Initial observation on BaseX 6.0 release - BaseX-Talk - mailman.uni-konstanz.de

10 Jan 2010


      I've been looking forward to the new release because I really want to 
use an XQuery Fulltext system for a search engine for a reasonably 
large (200,000 printed page equivalent) XML structured text-oriented 
database. However, my initial test, on a large fraction of the total 
database (certainly over 120,000 pages printed equivalent) yields 
disappointing results.
The XML schema is roughly based on Docbook, so it is not unusual. 
Most of the actual text is within PARA elements.
My test query was:
//para[. ftcontains "sumter"]
On a dual quad Xeon system the query took about 28 seconds to run. 
This is completely unusable in my context.
I am pretty sure I know the reason for the poor performance. The 
derived query plan resolves to:
<QueryPlan>
   <IterPath>
     <Root/>
     <IterStep axis="descendant" test="*:para">
       <FTContains>
         <Context/>
         <FTWords>sumter</FTWords>
       </FTContains>
     </IterStep>
   </IterPath>
</QueryPlan>
Now, there are *millions* of PARA elements in the database - but not 
so many (hundreds) of references to the word "sumter".  And this is 
by no means an uncommon XML structure for a text-oriented system.
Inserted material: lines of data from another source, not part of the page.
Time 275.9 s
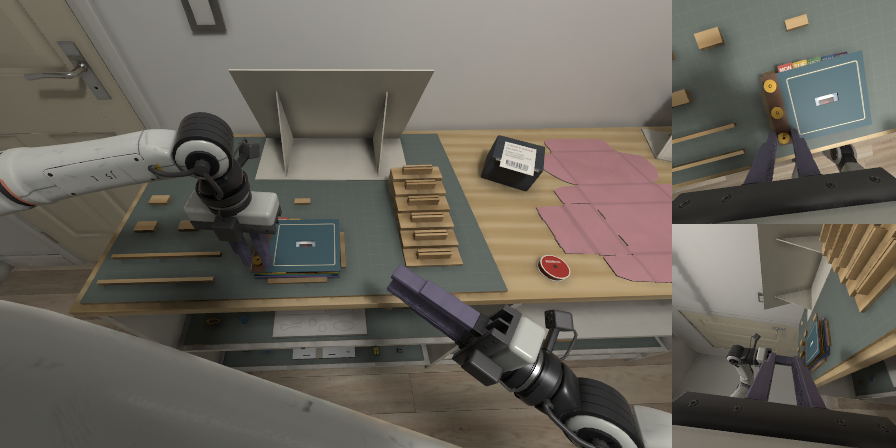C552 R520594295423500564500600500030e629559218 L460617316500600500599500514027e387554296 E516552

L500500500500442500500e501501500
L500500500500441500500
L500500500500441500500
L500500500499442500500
The problem is obvious. There are an absolutely enormous number of 
PARA elements and very few actual text hits. The IterStep is 
evidently hitting every single PARA element. The query optimization 
should be checking the fulltext search index and using those results 
as an initial filter. Then the IterStep over PARAs from that filtered 
set would be highly productive.
Is there a way to get that kind of (properly) optimized query from 
the system, or is this hopelessly built into the current architecture?
I do hope that I get some kind of response this time, because at 
least two previous queries on earlier releases of BaseX went unanswered.